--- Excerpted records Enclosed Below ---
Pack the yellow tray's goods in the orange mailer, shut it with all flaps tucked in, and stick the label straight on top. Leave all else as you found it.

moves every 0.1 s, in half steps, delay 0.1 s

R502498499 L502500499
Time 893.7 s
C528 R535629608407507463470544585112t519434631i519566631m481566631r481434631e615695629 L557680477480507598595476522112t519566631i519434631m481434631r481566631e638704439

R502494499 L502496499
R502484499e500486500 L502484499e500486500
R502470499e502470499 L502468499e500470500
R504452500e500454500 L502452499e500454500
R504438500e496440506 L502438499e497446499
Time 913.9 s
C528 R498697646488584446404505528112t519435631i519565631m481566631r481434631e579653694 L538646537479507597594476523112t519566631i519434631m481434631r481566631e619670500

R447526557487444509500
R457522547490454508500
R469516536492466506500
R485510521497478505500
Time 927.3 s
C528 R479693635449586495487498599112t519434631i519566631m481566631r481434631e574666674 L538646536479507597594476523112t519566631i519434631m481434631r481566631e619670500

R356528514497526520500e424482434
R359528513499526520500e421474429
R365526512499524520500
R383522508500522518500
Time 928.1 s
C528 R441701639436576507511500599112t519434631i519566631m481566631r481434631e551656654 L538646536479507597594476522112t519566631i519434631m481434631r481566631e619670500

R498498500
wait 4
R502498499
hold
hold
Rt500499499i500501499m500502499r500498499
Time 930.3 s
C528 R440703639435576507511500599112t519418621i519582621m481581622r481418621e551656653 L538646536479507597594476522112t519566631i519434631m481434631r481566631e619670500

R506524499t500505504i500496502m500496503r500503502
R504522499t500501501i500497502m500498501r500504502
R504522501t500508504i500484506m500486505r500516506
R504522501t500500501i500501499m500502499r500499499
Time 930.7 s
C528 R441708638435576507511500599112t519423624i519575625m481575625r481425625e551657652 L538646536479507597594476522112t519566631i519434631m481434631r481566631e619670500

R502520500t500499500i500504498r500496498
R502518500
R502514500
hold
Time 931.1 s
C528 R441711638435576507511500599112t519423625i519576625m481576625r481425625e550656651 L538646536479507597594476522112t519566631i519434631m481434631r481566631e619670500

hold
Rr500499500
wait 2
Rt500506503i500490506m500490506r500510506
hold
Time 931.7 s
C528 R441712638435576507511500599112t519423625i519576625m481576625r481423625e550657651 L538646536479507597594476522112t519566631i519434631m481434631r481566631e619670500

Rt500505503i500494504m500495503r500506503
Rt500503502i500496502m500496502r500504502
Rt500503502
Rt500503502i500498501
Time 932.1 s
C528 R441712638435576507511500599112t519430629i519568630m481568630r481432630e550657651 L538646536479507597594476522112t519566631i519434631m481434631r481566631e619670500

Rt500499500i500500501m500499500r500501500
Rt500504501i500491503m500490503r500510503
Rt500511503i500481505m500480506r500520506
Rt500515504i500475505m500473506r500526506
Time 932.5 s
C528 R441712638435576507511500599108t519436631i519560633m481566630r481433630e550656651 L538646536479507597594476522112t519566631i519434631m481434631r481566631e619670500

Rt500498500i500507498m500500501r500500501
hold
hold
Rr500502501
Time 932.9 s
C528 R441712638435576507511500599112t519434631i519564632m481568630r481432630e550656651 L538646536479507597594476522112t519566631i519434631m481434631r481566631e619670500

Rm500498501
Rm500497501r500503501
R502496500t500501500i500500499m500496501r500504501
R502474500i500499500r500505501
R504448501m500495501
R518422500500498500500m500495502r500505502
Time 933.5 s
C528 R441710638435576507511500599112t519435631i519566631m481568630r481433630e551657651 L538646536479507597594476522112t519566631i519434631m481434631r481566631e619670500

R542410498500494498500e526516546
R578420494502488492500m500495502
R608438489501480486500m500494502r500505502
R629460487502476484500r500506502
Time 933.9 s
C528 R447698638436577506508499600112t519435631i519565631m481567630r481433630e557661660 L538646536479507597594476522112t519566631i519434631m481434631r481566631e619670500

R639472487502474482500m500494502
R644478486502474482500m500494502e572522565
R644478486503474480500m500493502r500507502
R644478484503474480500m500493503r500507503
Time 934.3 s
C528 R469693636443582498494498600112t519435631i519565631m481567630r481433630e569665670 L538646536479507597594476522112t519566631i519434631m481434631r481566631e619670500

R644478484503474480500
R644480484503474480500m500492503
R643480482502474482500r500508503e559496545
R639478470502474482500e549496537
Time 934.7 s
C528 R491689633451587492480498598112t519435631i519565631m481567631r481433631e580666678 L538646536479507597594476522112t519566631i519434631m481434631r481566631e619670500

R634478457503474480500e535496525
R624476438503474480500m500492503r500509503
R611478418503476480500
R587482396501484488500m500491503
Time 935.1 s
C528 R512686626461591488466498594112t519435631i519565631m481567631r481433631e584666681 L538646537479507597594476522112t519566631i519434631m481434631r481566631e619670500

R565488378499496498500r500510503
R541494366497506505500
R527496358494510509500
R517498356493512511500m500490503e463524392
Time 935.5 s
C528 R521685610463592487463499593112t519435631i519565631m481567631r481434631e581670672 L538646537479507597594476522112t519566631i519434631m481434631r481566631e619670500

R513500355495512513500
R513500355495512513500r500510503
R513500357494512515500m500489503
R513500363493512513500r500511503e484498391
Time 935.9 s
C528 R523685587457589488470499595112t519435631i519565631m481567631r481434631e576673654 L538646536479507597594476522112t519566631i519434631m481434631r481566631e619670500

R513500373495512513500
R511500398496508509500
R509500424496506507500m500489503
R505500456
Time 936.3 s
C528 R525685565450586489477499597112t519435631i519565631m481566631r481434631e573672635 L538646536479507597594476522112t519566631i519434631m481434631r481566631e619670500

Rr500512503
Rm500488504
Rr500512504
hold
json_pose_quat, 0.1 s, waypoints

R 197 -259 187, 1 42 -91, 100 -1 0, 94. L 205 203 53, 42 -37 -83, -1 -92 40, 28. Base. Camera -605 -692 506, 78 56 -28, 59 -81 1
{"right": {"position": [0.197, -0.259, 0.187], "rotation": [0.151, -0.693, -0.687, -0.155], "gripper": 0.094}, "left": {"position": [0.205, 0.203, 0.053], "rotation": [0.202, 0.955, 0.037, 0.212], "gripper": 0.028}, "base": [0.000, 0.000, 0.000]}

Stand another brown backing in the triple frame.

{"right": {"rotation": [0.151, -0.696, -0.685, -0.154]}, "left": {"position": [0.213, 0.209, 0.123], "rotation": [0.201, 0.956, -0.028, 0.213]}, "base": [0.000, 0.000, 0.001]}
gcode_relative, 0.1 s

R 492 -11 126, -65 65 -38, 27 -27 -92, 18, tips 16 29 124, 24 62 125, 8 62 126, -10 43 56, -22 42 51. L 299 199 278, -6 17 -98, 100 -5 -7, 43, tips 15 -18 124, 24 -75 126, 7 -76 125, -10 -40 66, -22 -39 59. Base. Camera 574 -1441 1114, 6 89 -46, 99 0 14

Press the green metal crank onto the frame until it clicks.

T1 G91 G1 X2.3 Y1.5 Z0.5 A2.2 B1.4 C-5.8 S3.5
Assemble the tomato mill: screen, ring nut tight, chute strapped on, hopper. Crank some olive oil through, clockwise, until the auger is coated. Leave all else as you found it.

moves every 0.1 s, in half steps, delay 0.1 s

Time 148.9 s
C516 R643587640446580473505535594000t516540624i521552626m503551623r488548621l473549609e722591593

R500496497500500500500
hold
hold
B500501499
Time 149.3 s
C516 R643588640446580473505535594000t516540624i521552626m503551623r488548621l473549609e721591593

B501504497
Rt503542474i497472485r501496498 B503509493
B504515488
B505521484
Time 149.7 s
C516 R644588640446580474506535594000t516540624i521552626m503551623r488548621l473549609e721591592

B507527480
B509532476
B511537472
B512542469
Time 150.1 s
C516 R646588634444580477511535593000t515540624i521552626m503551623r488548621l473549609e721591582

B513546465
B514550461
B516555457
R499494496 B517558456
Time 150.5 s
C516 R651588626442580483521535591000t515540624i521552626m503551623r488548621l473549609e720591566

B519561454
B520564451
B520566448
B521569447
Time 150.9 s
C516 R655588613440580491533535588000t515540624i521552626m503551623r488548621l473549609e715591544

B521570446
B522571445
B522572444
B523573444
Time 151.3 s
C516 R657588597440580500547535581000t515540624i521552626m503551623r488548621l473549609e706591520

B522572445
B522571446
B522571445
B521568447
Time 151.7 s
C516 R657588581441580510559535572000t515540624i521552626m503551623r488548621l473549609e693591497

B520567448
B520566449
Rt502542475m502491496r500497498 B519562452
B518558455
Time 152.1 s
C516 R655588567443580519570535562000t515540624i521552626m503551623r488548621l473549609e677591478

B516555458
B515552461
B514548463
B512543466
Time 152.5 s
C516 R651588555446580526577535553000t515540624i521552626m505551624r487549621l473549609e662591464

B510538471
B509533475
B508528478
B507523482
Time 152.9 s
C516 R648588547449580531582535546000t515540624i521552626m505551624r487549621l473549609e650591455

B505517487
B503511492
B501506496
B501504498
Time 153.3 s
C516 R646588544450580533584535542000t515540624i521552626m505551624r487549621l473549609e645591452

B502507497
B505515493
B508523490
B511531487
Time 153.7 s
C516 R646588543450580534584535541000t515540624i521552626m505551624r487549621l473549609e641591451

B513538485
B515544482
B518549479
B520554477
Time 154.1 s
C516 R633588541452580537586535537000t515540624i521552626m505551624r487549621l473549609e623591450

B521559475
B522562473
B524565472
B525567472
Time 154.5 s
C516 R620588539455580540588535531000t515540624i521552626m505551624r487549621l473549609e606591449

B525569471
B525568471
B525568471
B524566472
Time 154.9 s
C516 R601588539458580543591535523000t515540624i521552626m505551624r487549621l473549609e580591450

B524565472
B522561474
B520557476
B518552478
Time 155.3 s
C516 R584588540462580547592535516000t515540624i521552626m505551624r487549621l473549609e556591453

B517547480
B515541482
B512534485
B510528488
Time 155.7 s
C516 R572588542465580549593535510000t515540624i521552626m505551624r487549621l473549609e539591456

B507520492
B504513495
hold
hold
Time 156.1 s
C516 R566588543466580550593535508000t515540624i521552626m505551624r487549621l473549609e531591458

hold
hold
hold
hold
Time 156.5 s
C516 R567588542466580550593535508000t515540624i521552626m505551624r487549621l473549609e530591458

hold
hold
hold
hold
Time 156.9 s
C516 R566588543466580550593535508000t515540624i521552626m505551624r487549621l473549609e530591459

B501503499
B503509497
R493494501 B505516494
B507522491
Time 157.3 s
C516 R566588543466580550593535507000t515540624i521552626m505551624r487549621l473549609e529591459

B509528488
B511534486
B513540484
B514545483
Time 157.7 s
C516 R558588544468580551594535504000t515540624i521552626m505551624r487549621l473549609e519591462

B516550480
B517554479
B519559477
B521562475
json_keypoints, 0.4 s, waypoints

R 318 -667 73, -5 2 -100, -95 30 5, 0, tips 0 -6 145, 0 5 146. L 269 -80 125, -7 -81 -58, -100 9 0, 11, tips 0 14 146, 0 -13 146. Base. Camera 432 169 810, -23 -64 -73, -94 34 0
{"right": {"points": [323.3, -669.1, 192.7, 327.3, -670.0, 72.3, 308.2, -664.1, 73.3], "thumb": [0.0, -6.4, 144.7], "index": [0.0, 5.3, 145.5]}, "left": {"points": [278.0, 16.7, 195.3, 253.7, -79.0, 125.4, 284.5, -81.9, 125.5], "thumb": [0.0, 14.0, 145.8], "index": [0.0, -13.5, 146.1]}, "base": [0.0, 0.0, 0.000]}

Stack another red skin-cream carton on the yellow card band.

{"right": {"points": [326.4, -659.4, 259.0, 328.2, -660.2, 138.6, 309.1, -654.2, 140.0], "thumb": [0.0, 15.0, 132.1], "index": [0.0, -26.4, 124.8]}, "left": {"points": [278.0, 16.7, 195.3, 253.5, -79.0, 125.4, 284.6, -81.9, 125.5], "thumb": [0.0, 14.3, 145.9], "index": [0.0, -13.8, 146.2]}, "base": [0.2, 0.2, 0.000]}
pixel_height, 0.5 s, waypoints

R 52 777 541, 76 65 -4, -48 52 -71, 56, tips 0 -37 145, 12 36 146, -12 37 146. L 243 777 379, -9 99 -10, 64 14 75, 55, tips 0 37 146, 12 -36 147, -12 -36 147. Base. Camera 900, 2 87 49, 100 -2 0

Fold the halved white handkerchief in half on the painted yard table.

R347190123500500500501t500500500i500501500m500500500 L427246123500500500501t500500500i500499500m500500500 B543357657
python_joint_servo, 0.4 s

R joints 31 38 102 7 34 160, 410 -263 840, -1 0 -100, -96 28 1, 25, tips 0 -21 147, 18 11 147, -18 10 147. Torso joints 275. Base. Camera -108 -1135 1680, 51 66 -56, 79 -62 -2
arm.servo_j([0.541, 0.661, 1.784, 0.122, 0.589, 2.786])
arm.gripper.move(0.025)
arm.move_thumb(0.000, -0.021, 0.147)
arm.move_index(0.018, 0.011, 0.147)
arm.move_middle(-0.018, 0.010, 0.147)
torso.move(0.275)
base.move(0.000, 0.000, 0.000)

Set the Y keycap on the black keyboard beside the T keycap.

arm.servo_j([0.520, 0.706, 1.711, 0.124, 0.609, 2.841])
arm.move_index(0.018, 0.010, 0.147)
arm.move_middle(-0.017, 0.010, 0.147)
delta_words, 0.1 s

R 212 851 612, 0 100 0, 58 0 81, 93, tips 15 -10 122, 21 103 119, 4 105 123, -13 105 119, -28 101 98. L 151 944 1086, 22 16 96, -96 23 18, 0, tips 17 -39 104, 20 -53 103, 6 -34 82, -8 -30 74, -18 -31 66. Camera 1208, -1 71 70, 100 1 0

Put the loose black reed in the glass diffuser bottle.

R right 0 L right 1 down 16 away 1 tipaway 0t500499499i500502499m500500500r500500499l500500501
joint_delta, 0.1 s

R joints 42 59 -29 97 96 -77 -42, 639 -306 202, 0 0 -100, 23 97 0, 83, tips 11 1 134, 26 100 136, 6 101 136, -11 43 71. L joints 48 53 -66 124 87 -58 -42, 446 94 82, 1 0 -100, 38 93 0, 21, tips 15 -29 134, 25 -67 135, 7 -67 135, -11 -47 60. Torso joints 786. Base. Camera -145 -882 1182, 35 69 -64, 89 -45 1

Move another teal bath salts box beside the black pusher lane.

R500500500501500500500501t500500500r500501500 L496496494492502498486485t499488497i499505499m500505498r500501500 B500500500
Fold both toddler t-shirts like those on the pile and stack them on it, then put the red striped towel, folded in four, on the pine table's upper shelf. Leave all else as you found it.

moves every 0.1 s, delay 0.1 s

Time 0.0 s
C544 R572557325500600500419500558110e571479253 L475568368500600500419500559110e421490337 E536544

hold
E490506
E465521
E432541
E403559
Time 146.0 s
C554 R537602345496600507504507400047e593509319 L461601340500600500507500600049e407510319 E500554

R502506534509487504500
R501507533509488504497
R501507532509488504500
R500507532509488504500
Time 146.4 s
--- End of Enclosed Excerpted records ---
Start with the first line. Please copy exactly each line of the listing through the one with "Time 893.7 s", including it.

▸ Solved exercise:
Pack the yellow tray's goods in the orange mailer, shut it with all flaps tucked in, and stick the label straight on top. Leave all else as you found it.

moves every 0.1 s, in half steps, delay 0.1 s

R502498499 L502500499
Time 893.7 s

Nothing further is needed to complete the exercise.